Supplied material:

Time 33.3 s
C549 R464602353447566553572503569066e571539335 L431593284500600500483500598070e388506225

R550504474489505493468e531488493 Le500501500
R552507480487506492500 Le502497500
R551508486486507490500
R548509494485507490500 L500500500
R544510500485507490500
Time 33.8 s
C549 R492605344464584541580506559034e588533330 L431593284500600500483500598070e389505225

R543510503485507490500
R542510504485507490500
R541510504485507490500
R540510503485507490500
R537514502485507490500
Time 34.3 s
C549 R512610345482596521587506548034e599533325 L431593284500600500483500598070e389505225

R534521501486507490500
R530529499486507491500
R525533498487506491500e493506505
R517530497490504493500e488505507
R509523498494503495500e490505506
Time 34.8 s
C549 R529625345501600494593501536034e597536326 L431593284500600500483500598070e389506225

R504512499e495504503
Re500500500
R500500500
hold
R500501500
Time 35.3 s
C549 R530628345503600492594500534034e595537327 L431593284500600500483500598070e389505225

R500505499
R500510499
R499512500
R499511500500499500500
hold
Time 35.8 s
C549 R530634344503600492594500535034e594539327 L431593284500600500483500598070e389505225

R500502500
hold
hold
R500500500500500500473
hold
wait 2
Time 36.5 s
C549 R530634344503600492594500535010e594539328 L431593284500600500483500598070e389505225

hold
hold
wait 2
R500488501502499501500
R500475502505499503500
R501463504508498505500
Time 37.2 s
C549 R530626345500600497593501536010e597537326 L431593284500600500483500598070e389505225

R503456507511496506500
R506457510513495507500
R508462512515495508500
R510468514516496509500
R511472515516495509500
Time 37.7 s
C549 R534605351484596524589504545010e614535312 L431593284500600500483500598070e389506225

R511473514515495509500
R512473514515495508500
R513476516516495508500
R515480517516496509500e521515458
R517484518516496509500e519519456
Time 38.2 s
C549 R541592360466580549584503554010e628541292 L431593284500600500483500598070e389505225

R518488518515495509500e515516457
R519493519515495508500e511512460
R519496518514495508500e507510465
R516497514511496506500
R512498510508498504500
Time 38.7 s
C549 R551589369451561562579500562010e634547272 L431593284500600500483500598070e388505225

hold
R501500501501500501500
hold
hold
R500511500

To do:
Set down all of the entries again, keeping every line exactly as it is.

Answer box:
Time 33.3 s
C549 R464602353447566553572503569066e571539335 L431593284500600500483500598070e388506225

R550504474489505493468e531488493 Le500501500
R552507480487506492500 Le502497500
R551508486486507490500
R548509494485507490500 L500500500
R544510500485507490500
Time 33.8 s
C549 R492605344464584541580506559034e588533330 L431593284500600500483500598070e389505225

R543510503485507490500
R542510504485507490500
R541510504485507490500
R540510503485507490500
R537514502485507490500
Time 34.3 s
C549 R512610345482596521587506548034e599533325 L431593284500600500483500598070e389505225

R534521501486507490500
R530529499486507491500
R525533498487506491500e493506505
R517530497490504493500e488505507
R509523498494503495500e490505506
Time 34.8 s
C549 R529625345501600494593501536034e597536326 L431593284500600500483500598070e389506225

R504512499e495504503
Re500500500
R500500500
hold
R500501500
Time 35.3 s
C549 R530628345503600492594500534034e595537327 L431593284500600500483500598070e389505225

R500505499
R500510499
R499512500
R499511500500499500500
hold
Time 35.8 s
C549 R530634344503600492594500535034e594539327 L431593284500600500483500598070e389505225

R500502500
hold
hold
R500500500500500500473
hold
wait 2
Time 36.5 s
C549 R530634344503600492594500535010e594539328 L431593284500600500483500598070e389505225

hold
hold
wait 2
R500488501502499501500
R500475502505499503500
R501463504508498505500
Time 37.2 s
C549 R530626345500600497593501536010e597537326 L431593284500600500483500598070e389505225

R503456507511496506500
R506457510513495507500
R508462512515495508500
R510468514516496509500
R511472515516495509500
Time 37.7 s
C549 R534605351484596524589504545010e614535312 L431593284500600500483500598070e389506225

R511473514515495509500
R512473514515495508500
R513476516516495508500
R515480517516496509500e521515458
R517484518516496509500e519519456
Time 38.2 s
C549 R541592360466580549584503554010e628541292 L431593284500600500483500598070e389505225

R518488518515495509500e515516457
R519493519515495508500e511512460
R519496518514495508500e507510465
R516497514511496506500
R512498510508498504500
Time 38.7 s
C549 R551589369451561562579500562010e634547272 L431593284500600500483500598070e388505225

hold
R501500501501500501500
hold
hold
R500511500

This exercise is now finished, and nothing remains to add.